On 9 September 1832 the nineteen-year-old black activist and intellectual James McCune Smith sailed into Liverpool and spent nearly a week in the city. On 11 September 1832, Smith paid a visit to James Cropper at Dingle Bank. The obvious dedication of James Cropper to the antislavery cause had a profound effect on James McCune Smith.

Chartered a coach, and drove out to the Princely mansion of J.C. Esq., which is beautifully situated in a lovely spot, on the banks of the Mersey, a few miles from Liverpool ... The tone of conversation delighted me. All appeared familiar with the names of our leading abolitionists and were incessant and minute in their enquiries after the condition, feelings, and prospects of the unenfranchised Americans ... What chiefly affected me, was to perceive on several articles of the breakfast set, the figure of a chained and kneeling slave – under which was written "Remember them that are in bonds, as being bound with them ... How deeply must he feel for the sufferings of bondsmen, who makes such remembrances the companions of his meals! "The sight of a pale face" no longer "makes me sick".
— The Works of James McCune Smith.

At a slavery debate in Liverpool, James Cropper also introduced McCune Smith to the militant Liverpool-born abolitionist George Thompson, much to McCune Smith's delight.
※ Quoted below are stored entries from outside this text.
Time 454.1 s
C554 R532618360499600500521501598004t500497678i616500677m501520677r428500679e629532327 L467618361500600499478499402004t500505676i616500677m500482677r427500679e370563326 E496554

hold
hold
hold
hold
When Mr Borthwick sat down, the audience rose and turning to a box, a little to the left of the one in which I sat, gave three tremendous cheers. A gentleman bowed in acknowledgement. It was Mr. GEORGE THOMPSON.

===The works of James McCune Smith===

Liverpool's George "notorious" Thompson (1804–1878) was a celebrated activist and anti-slavery lecturer on both sides of the Atlantic and he later became the Member of Parliament for Tower Hamlets in London. Thompson's first lecture tour of the United States in 1834, at the invitation of his lifelong friend William Lloyd Garrison, coincided with that of Captain Charles Stuart. Thompson's vitriolic denunciations of slavery were often met with death threats. Thompson was also a lifelong friend of the black abolitionist Nathaniel Paul – all of these activists had very strong ties to James Cropper at Dingle Bank.

In 1853, James McCune Smith, along with his great friend Frederick Douglass, helped start the National Council of Colored People, the first permanent national organization for African Americans. Frederick Douglass called McCune Smith "the single most important influence on my life". Smith wrote the Introduction to Douglass's book My Bondage and My Freedom. in 1855.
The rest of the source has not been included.